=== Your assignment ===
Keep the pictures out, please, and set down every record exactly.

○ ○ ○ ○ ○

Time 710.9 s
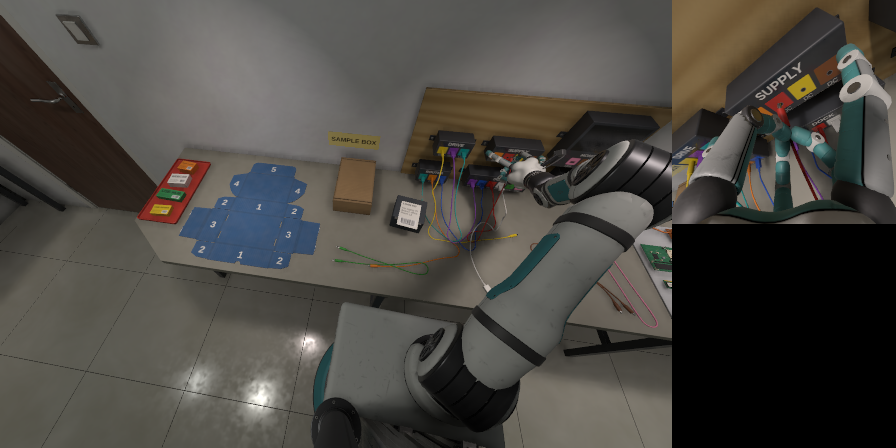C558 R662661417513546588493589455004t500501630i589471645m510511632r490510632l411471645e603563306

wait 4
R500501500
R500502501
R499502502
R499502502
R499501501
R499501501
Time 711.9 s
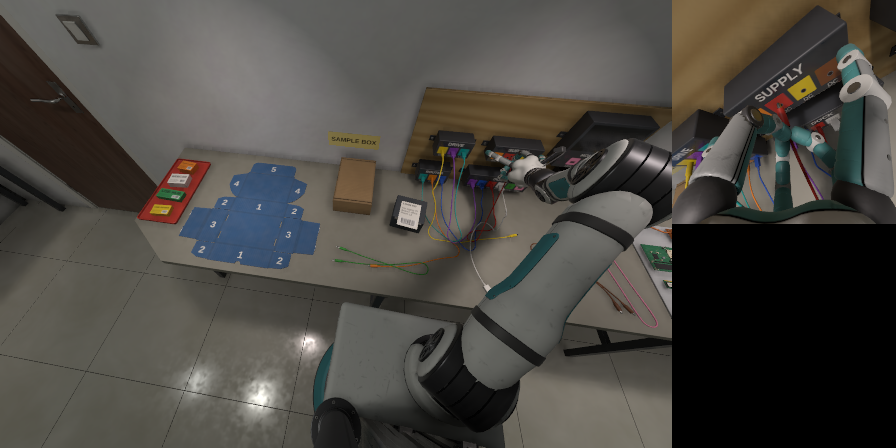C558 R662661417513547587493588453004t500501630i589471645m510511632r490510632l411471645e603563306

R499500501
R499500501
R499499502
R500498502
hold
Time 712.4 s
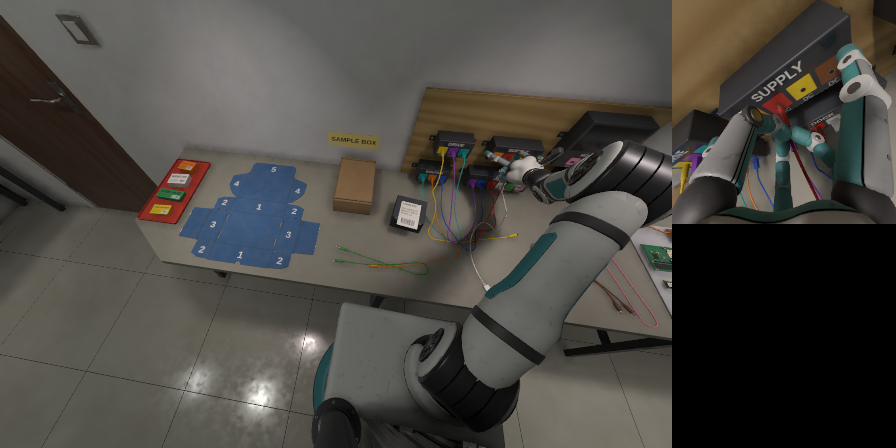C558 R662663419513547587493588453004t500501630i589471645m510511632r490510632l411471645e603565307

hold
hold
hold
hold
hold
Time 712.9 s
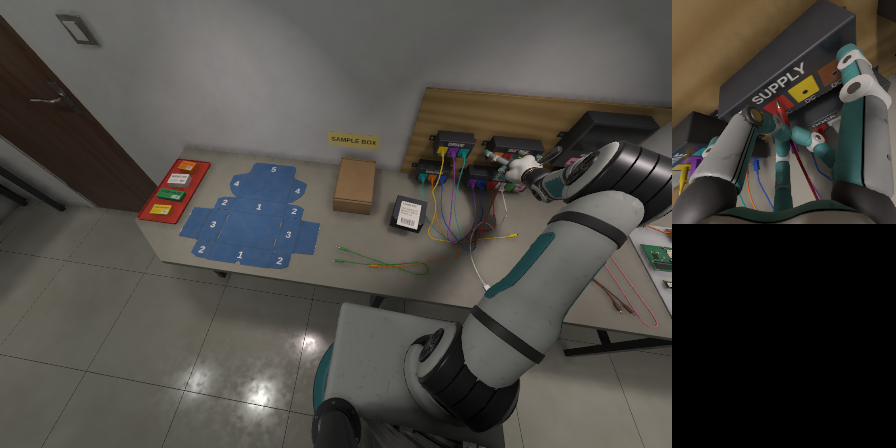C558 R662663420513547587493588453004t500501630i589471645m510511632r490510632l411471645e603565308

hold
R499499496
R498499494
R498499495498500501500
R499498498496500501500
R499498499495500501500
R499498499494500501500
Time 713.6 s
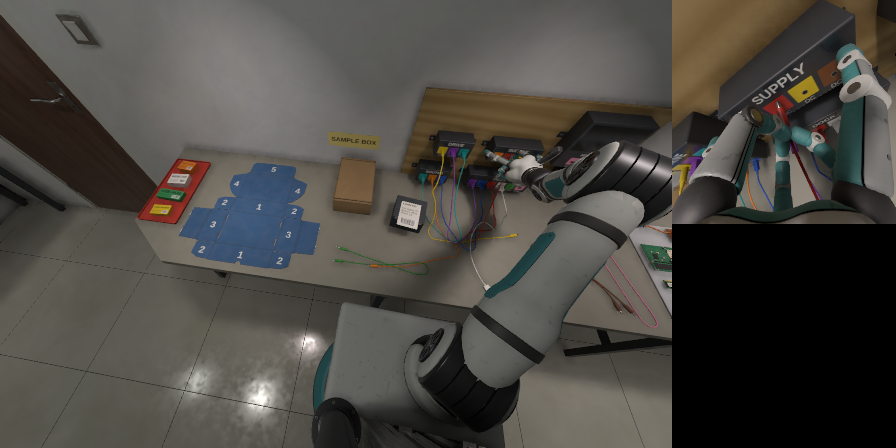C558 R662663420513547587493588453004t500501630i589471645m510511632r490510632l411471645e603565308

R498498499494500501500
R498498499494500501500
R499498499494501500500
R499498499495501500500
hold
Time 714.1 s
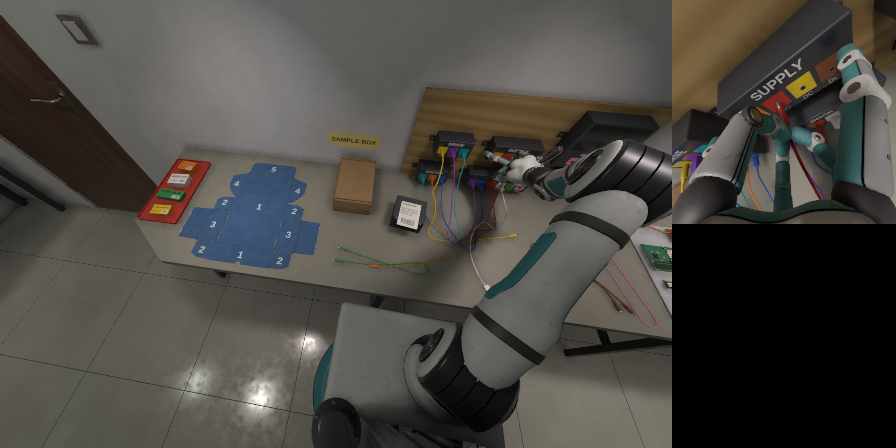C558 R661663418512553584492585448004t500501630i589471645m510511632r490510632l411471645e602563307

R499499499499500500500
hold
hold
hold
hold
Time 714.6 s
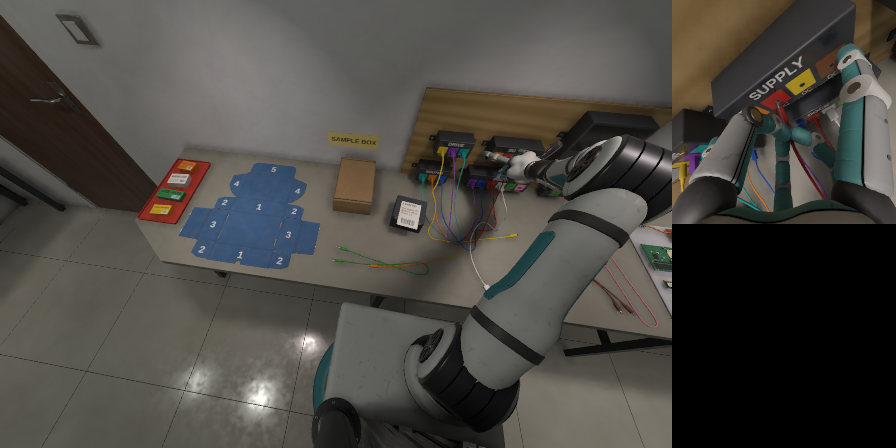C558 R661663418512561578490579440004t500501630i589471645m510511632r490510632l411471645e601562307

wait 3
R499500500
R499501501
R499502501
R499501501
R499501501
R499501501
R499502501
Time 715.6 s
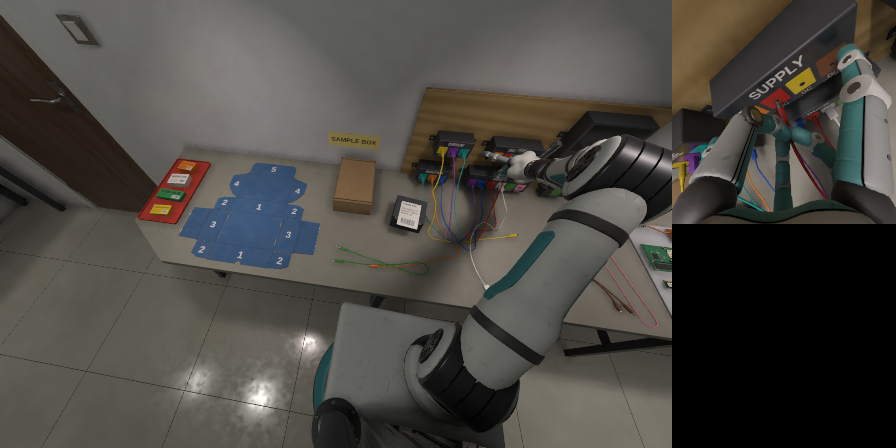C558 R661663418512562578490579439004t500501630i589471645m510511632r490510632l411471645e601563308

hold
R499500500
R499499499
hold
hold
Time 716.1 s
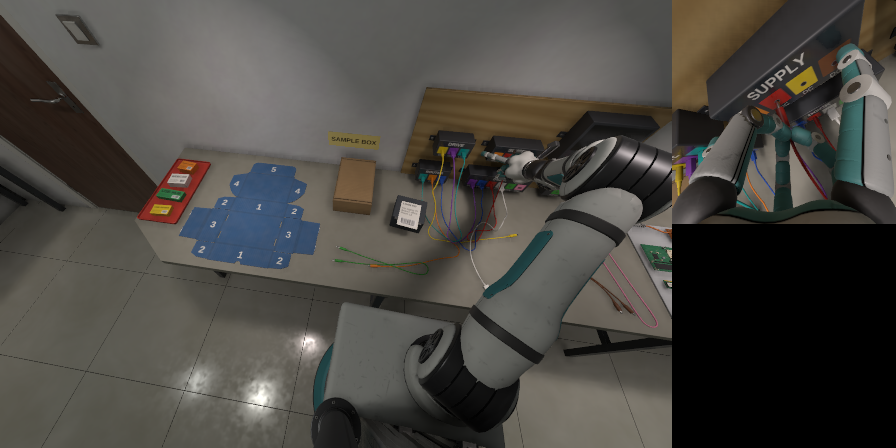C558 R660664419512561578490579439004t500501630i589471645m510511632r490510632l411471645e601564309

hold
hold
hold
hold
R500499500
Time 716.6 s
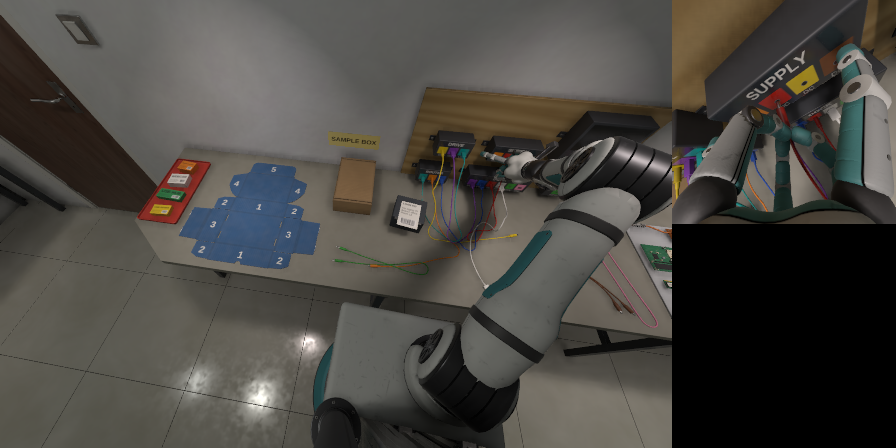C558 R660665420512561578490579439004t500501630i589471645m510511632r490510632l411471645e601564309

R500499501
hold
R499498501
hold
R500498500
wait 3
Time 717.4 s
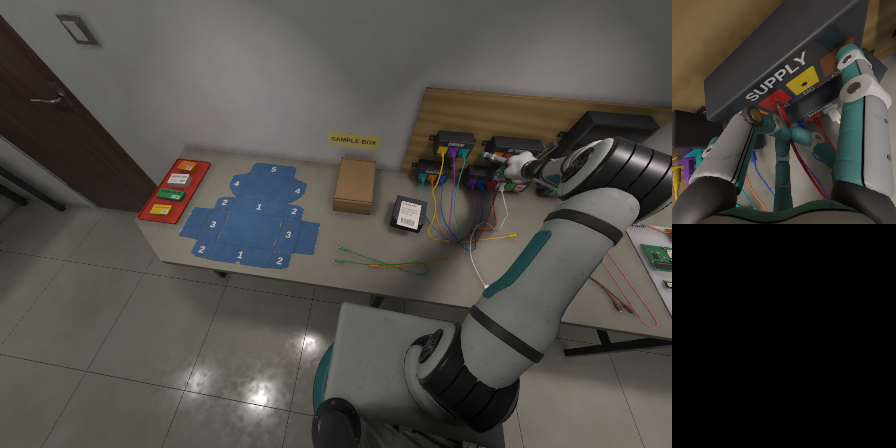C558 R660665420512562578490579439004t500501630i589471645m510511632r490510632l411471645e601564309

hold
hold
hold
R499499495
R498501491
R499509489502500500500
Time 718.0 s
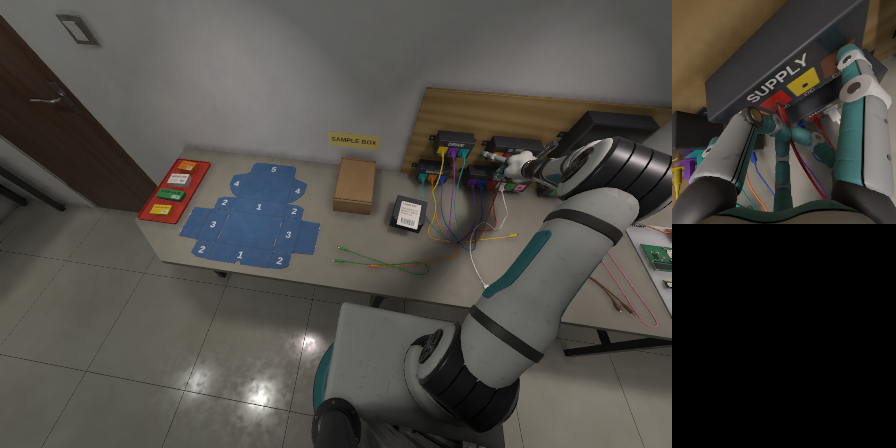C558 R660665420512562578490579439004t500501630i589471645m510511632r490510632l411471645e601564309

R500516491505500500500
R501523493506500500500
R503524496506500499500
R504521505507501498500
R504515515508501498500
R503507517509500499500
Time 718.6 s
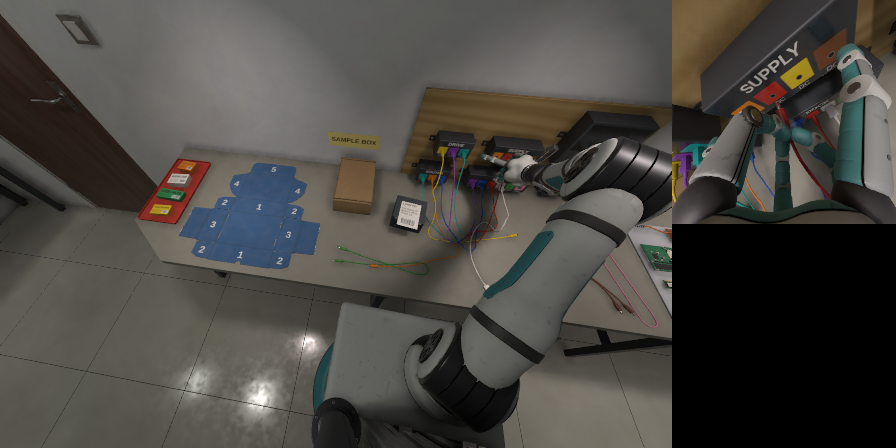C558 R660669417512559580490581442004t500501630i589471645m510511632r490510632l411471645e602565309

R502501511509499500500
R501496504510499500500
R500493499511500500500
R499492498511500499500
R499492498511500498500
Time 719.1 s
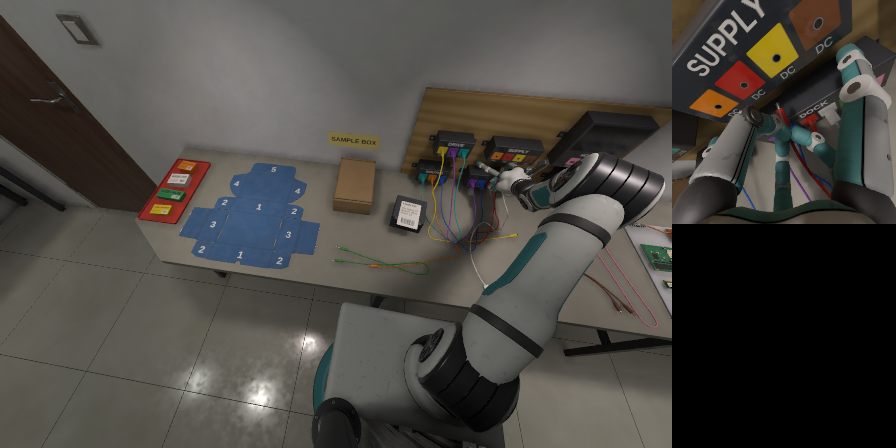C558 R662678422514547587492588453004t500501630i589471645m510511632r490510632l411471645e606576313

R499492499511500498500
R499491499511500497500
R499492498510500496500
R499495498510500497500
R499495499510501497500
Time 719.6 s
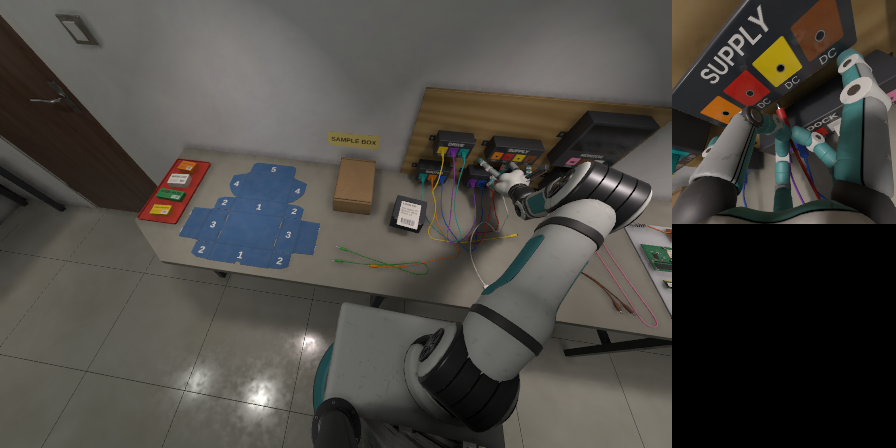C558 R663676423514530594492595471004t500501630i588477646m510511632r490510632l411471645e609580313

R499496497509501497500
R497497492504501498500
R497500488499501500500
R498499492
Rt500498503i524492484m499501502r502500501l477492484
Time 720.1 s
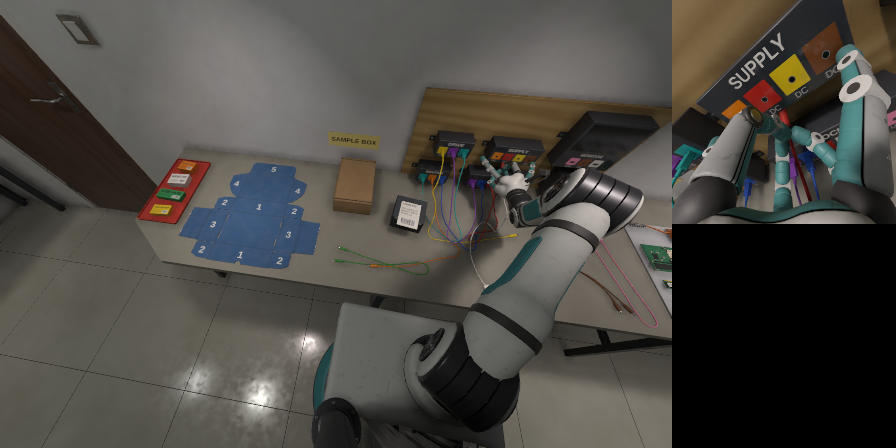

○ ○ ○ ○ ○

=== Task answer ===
Time 710.9 s
C558 R662661417513546588493589455004t500501630i589471645m510511632r490510632l411471645e603563306

wait 4
R500501500
R500502501
R499502502
R499502502
R499501501
R499501501
Time 711.9 s
C558 R662661417513547587493588453004t500501630i589471645m510511632r490510632l411471645e603563306

R499500501
R499500501
R499499502
R500498502
hold
Time 712.4 s
C558 R662663419513547587493588453004t500501630i589471645m510511632r490510632l411471645e603565307

hold
hold
hold
hold
hold
Time 712.9 s
C558 R662663420513547587493588453004t500501630i589471645m510511632r490510632l411471645e603565308

hold
R499499496
R498499494
R498499495498500501500
R499498498496500501500
R499498499495500501500
R499498499494500501500
Time 713.6 s
C558 R662663420513547587493588453004t500501630i589471645m510511632r490510632l411471645e603565308

R498498499494500501500
R498498499494500501500
R499498499494501500500
R499498499495501500500
hold
Time 714.1 s
C558 R661663418512553584492585448004t500501630i589471645m510511632r490510632l411471645e602563307

R499499499499500500500
hold
hold
hold
hold
Time 714.6 s
C558 R661663418512561578490579440004t500501630i589471645m510511632r490510632l411471645e601562307

wait 3
R499500500
R499501501
R499502501
R499501501
R499501501
R499501501
R499502501
Time 715.6 s
C558 R661663418512562578490579439004t500501630i589471645m510511632r490510632l411471645e601563308

hold
R499500500
R499499499
hold
hold
Time 716.1 s
C558 R660664419512561578490579439004t500501630i589471645m510511632r490510632l411471645e601564309

hold
hold
hold
hold
R500499500
Time 716.6 s
C558 R660665420512561578490579439004t500501630i589471645m510511632r490510632l411471645e601564309

R500499501
hold
R499498501
hold
R500498500
wait 3
Time 717.4 s
C558 R660665420512562578490579439004t500501630i589471645m510511632r490510632l411471645e601564309

hold
hold
hold
R499499495
R498501491
R499509489502500500500
Time 718.0 s
C558 R660665420512562578490579439004t500501630i589471645m510511632r490510632l411471645e601564309

R500516491505500500500
R501523493506500500500
R503524496506500499500
R504521505507501498500
R504515515508501498500
R503507517509500499500
Time 718.6 s
C558 R660669417512559580490581442004t500501630i589471645m510511632r490510632l411471645e602565309

R502501511509499500500
R501496504510499500500
R500493499511500500500
R499492498511500499500
R499492498511500498500
Time 719.1 s
C558 R662678422514547587492588453004t500501630i589471645m510511632r490510632l411471645e606576313

R499492499511500498500
R499491499511500497500
R499492498510500496500
R499495498510500497500
R499495499510501497500
Time 719.6 s
C558 R663676423514530594492595471004t500501630i588477646m510511632r490510632l411471645e609580313

R499496497509501497500
R497497492504501498500
R497500488499501500500
R498499492
Rt500498503i524492484m499501502r502500501l477492484
Time 720.1 s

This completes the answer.